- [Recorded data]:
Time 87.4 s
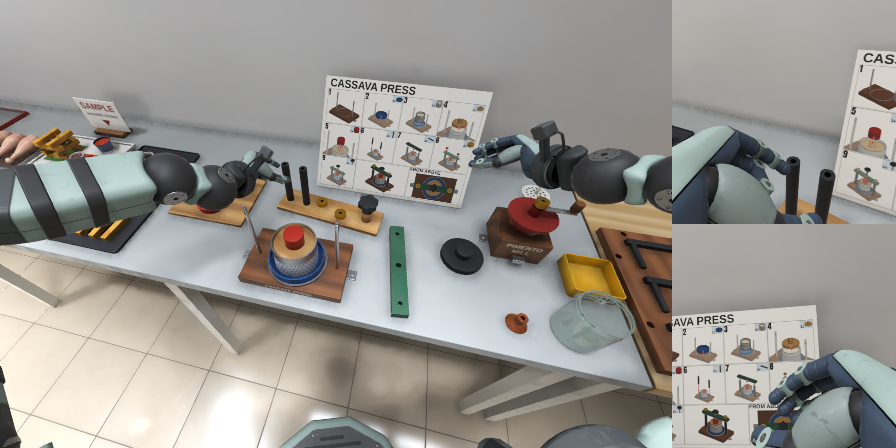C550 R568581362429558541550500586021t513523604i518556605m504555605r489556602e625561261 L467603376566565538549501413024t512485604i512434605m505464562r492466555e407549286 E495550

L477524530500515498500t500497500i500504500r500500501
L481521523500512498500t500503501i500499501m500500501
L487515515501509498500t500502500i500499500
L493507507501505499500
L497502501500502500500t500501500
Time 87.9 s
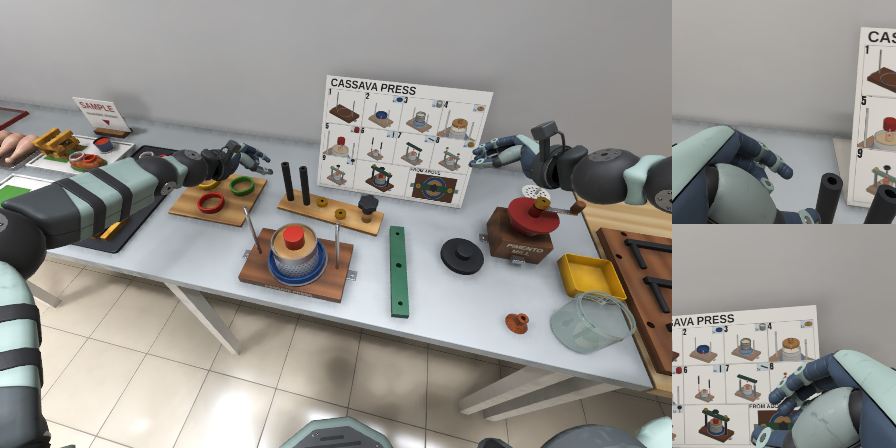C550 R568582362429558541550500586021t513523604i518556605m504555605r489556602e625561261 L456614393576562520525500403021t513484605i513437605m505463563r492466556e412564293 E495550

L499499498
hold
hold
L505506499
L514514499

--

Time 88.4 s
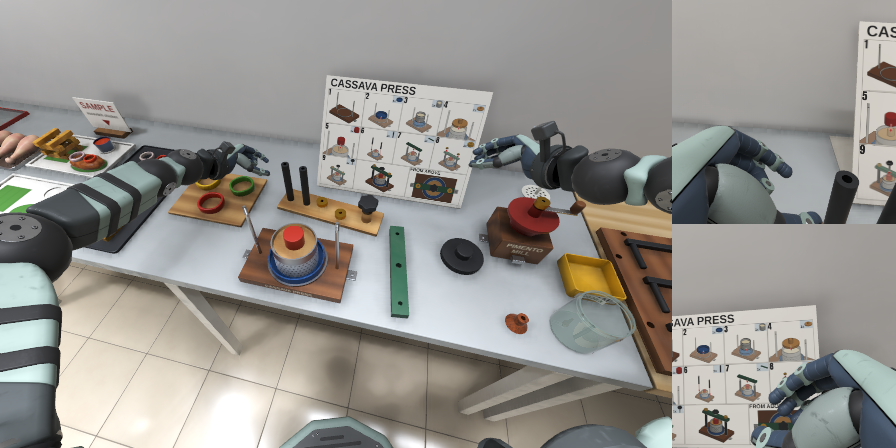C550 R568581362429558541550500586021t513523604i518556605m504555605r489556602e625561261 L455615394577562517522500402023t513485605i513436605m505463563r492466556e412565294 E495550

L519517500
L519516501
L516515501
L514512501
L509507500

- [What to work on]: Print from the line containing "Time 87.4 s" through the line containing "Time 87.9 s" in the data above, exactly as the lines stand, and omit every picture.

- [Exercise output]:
Time 87.4 s
C550 R568581362429558541550500586021t513523604i518556605m504555605r489556602e625561261 L467603376566565538549501413024t512485604i512434605m505464562r492466555e407549286 E495550

L477524530500515498500t500497500i500504500r500500501
L481521523500512498500t500503501i500499501m500500501
L487515515501509498500t500502500i500499500
L493507507501505499500
L497502501500502500500t500501500
Time 87.9 s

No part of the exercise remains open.